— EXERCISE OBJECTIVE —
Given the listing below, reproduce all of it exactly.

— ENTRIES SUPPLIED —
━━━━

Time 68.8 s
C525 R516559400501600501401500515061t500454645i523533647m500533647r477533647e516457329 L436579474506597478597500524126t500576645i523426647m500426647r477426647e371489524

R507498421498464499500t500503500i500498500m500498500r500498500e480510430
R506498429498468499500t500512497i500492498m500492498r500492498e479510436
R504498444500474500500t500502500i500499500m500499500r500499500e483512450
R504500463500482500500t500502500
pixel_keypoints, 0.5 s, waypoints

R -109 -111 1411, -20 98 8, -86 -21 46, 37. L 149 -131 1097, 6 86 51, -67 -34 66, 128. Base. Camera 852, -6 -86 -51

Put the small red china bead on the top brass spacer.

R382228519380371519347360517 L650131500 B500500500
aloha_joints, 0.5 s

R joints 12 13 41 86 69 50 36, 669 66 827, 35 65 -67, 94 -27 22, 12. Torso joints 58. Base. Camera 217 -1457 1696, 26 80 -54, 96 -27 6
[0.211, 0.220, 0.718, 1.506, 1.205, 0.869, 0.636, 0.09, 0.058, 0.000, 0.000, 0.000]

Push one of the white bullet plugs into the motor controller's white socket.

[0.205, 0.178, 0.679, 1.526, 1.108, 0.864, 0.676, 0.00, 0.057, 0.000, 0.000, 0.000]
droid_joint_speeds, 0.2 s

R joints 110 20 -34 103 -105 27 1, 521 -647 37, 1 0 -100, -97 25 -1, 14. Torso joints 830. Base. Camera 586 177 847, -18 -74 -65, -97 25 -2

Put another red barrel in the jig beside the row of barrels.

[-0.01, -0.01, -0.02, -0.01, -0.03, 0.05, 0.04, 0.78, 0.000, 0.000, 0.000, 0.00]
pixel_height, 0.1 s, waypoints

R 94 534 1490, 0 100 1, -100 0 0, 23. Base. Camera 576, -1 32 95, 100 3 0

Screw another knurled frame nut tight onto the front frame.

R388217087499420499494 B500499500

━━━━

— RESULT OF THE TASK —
Time 68.8 s
C525 R516559400501600501401500515061t500454645i523533647m500533647r477533647e516457329 L436579474506597478597500524126t500576645i523426647m500426647r477426647e371489524

R507498421498464499500t500503500i500498500m500498500r500498500e480510430
R506498429498468499500t500512497i500492498m500492498r500492498e479510436
R504498444500474500500t500502500i500499500m500499500r500499500e483512450
R504500463500482500500t500502500
pixel_keypoints, 0.5 s, waypoints

R -109 -111 1411, -20 98 8, -86 -21 46, 37. L 149 -131 1097, 6 86 51, -67 -34 66, 128. Base. Camera 852, -6 -86 -51

Put the small red china bead on the top brass spacer.

R382228519380371519347360517 L650131500 B500500500
aloha_joints, 0.5 s

R joints 12 13 41 86 69 50 36, 669 66 827, 35 65 -67, 94 -27 22, 12. Torso joints 58. Base. Camera 217 -1457 1696, 26 80 -54, 96 -27 6
[0.211, 0.220, 0.718, 1.506, 1.205, 0.869, 0.636, 0.09, 0.058, 0.000, 0.000, 0.000]

Push one of the white bullet plugs into the motor controller's white socket.

[0.205, 0.178, 0.679, 1.526, 1.108, 0.864, 0.676, 0.00, 0.057, 0.000, 0.000, 0.000]
droid_joint_speeds, 0.2 s

R joints 110 20 -34 103 -105 27 1, 521 -647 37, 1 0 -100, -97 25 -1, 14. Torso joints 830. Base. Camera 586 177 847, -18 -74 -65, -97 25 -2

Put another red barrel in the jig beside the row of barrels.

[-0.01, -0.01, -0.02, -0.01, -0.03, 0.05, 0.04, 0.78, 0.000, 0.000, 0.000, 0.00]
pixel_height, 0.1 s, waypoints

R 94 534 1490, 0 100 1, -100 0 0, 23. Base. Camera 576, -1 32 95, 100 3 0

Screw another knurled frame nut tight onto the front frame.

R388217087499420499494 B500499500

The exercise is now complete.